Si possono immaginare altre strutture o superstrutture molecolari vieppiù complesse,
per assolvere alle varie funzioni di un chip: interruttore molecolare, amplificatore,
elementi logici come porte AND, OR etc. Queste prospettive sono per ora al livello di
calcoli di struttura elettronica molecolare e simulazioni delle corrispondenti strutture
circuitali. Per esempio, nella figura 13 mostriamo un possibile interruttore molecolare
(MITRE 1999).
Fig. 13 Schema di un possibile interruttore di corrente interamente molecolare
In questo caso il segnale nella molecola di "gate" fa ruotare la molecola C in modo da
mettere nella catena il gruppo conduttore X (Y è isolante, come ad esempio il CH2), e
viceversa. Un altro esempio interessante si ha con molecole chiamate rotassani
(Amabilino 1995). Sono molecole in cui una parte anulare (un macrociclo) è proprio
infilata in una parte lineare (fig. 14).
Fig. 14 Esempio di un interruttore molecolare che si basa sulla navetta costituita
dall'anello che con un opportuno voltaggio applicato può essere fatto spostare dal
gruppo benzidinico a quello bifenolico.
Nell’esempio che mostriamo in figura (Bissell 1994) la molecola funziona da
interruttore navetta (“shuttle switch”): è cioè un interruttore reversibile, con il
macrociclo che va avanti e indietro fra in gruppo benzidinico a sinistra e quello
bifenolico e destra. I silossani ai due estremi impediscono all’anello di sfilarsi.

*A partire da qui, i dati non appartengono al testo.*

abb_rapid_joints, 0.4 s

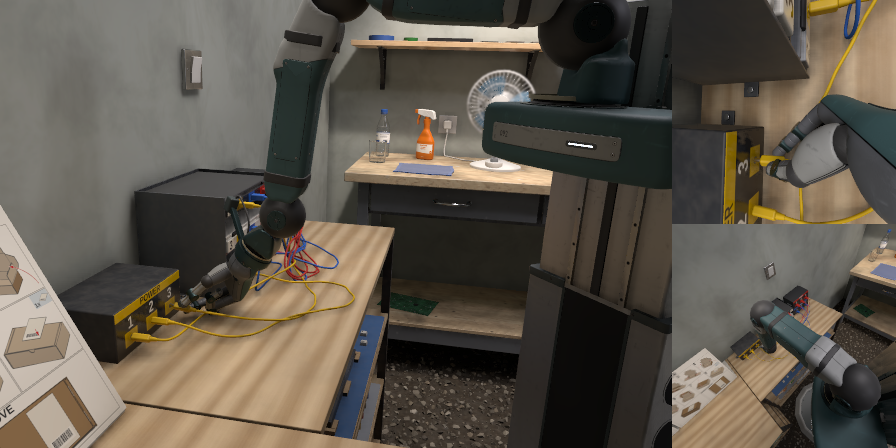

L’anello macrociclico contiene 4 gruppi carichi, che sono attratti dai gruppi sull’asse
con eccesso di carica negativa. Dato che il gruppo benzidinico è un migliore donore
che il bifenolico, l’anello passa la maggior parte del tempo su gruppo di sinistra. Se
però si toglie un elettrone da questo gruppo, l’altro diventerà più attraente e lo
“shuttle” molecolare passerà dall’altra parte. Il processo si chiama ossidazione
elettrochimica. Recentemente un’applicazione di questo tipo di molecola (peraltro
non a livello della singola molecola) è stata fatta per costruire una porta logica il cui
elemento attivo era il monostrato di un rotassano (Collier 1999). Nella figura 15
mostriamo le caratteristiche del dispositivo: all’inizio, l’interruttore è chiuso, e lo
stato viene sondato applicando un voltaggio negativo all’elettrodo. L’interrutore si
apre ossidando la molecola applicando un voltaggio all’altro elettrodo di +0.7 V.
Ancora, si riinterroga il dispositivo applicando tensione negativa.